You will probably want to test this on each node just to confirm that the IPMI configuration is correct for every node.

Next we want to alter the behavior of Pacemaker a bit by configuring a basic property known as resource stickiness. Out of the box, if a passive node becomes active again after having been active previously, Pacemaker will automatically migrate all the resources back to the new active node and set the existing active node to passive. This is not really something we need for our set of resources, so we want to inform Pacemaker to leave resources where they are unless we manually move them ourselves or the active node fails:


crm configure property default-resource-stickiness=1

To set up a resource for a shared IP address, do the following:


crm configure primitive ip ocf:heartbeat:IPaddr2 \
    params ip="172.16.165.12" \
    cidr_netmask="25" \
    op start interval="0" timeout="20" \
    op stop interval="0" timeout="20" \
    op monitor interval="10" timeout="20"
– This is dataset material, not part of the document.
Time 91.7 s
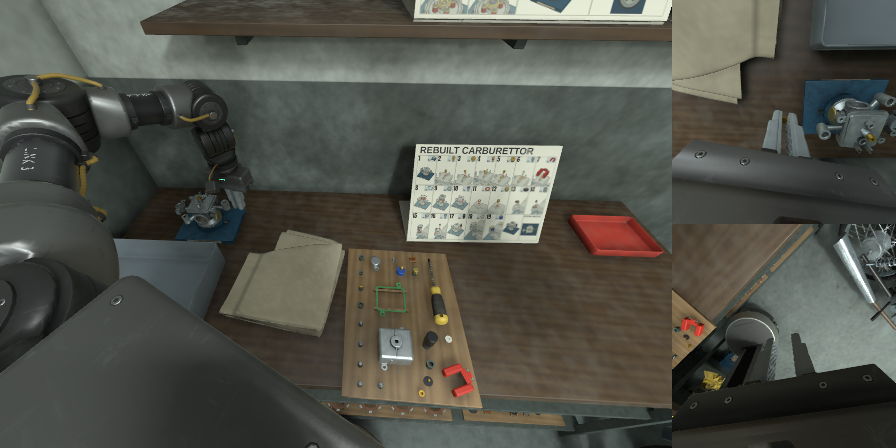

Next we need to setup our iSCSI target (note the escaped quotes to prevent bad shell/CRM interaction):


crm configure primitive tgt ocf:heartbeat:iSCSITarget \
    params iqn="iqn.2012-10.net.bitgnome:vh-storage" \
    tid="1" \
    allowed_initiators=\"172.16.165.18 172.16.165.19 172.16.165.20 172.16.165.21\" \
    op start interval="0" timeout="10" \
    op stop interval="0" timeout="10" \
    op monitor interval="10" timeout="10"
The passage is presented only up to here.